For the most part, the few public interactions have been pages torn from the campaigns’ national playbooks, focusing on the war in Iraq and immigration reform, an issue that has an obvious effect on California. And though the candidates have not spelled out California-specific agendas, some shaped their messages for the state.
McCain said Wednesday that he was “guardedly optimistic, and I emphasize guardedly” that Congress would pass a revised immigration bill before the July 4 recess. “As a Western senator, I understand Western issues, and I believe I am qualified to address those issues,” McCain said.

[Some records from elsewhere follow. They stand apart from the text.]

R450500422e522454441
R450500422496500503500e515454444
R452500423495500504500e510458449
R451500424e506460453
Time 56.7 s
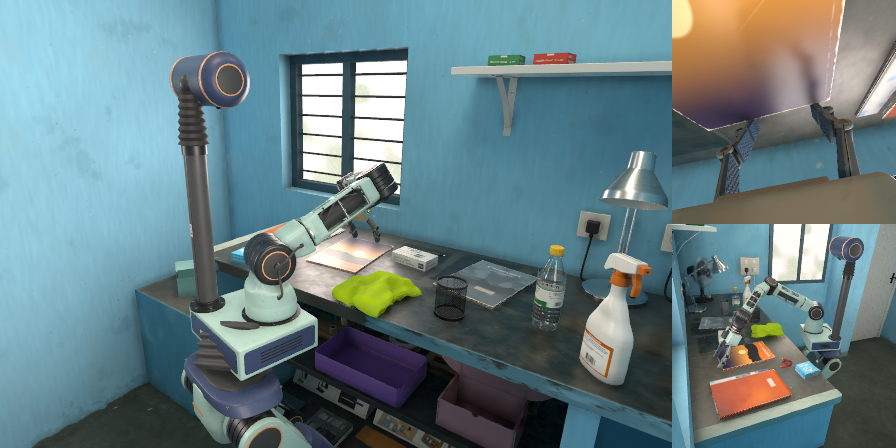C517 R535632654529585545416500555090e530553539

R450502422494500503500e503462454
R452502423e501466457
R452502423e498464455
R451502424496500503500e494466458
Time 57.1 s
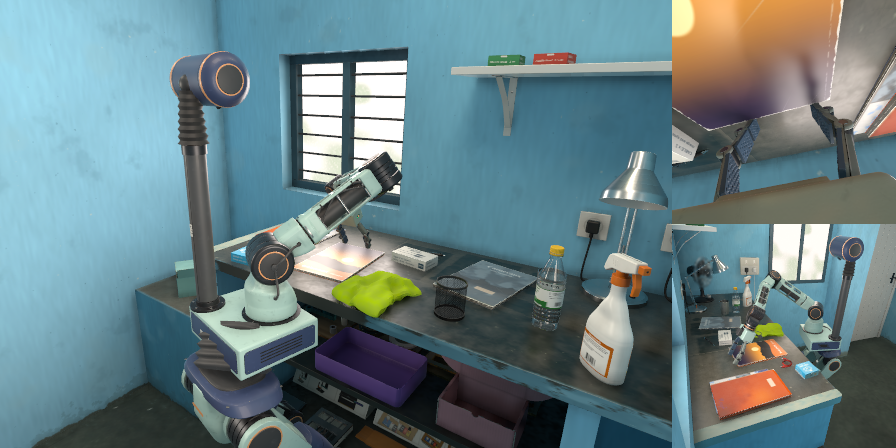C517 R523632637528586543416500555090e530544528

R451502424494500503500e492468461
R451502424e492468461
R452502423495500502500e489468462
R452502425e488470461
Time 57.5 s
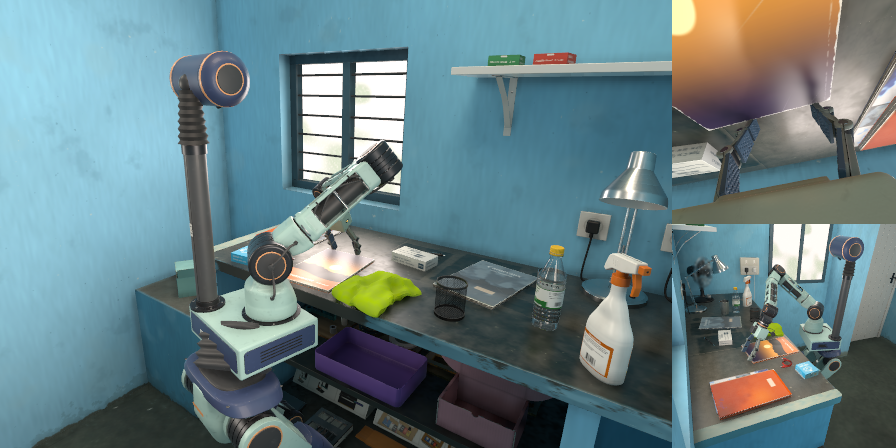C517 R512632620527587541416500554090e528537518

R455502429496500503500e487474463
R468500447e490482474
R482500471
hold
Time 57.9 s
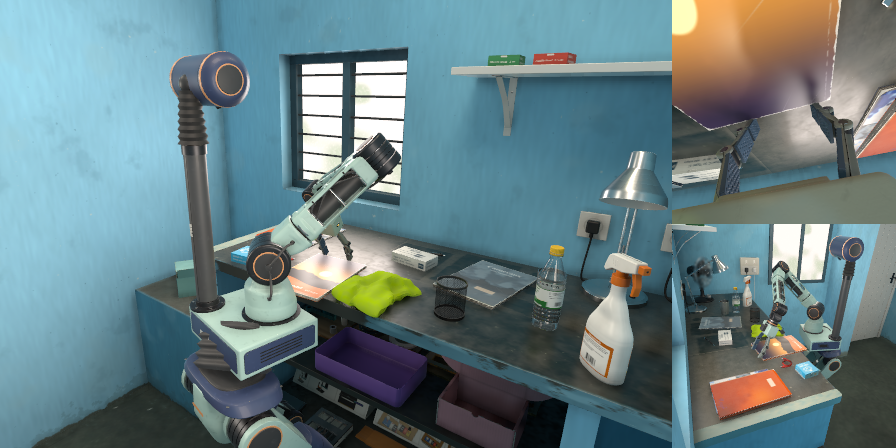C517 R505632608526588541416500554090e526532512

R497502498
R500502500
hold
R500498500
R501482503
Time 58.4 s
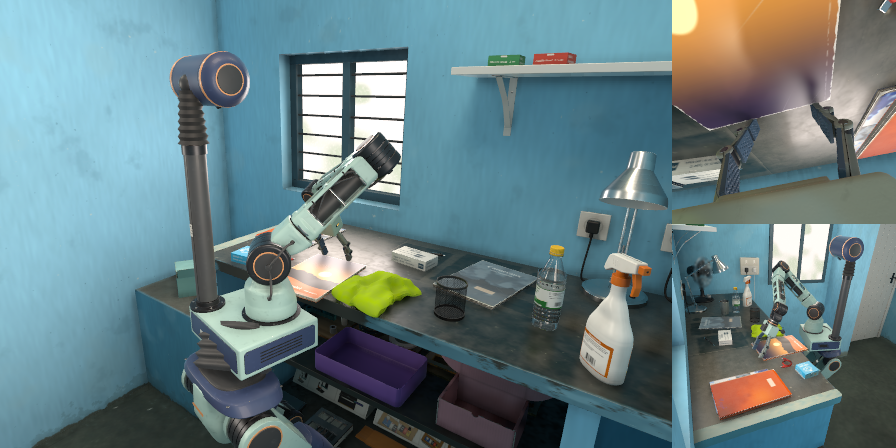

Other candidates also touched on the immigration bill. Giuliani praised its collapse. Obama voiced hope that President Bush could wrestle several Republican senators into voting for a revised measure.
Obama and Richardson both tailored part of their message to California. At his news conference urging national low-carbon fuel standards, Obama noted that his proposal is based on a California plan, for which he credited Republican Gov. Arnold Schwarzenegger. Richardson used a news conference Monday to call for increased light rail and energy-efficient vehicles to ease Los Angeles’ chronic traffic congestion, saying more was needed than simply widening freeways.
Tony Quinn, co-editor of the California Target Book, a nonpartisan elections analysis, said he has come to believe that California will be something of an insurance state for the front-runners.
“Both Clinton and Giuliani face their greatest peril in being ambushed in these small states” such as Iowa and New Hampshire, Quinn said. “So they, and others, have an incentive to try to elevate the role of the larger states.”
They will eventually be drawn here for close encounters with voters, he said.
“We will see them,” Quinn said. “Just be patient.”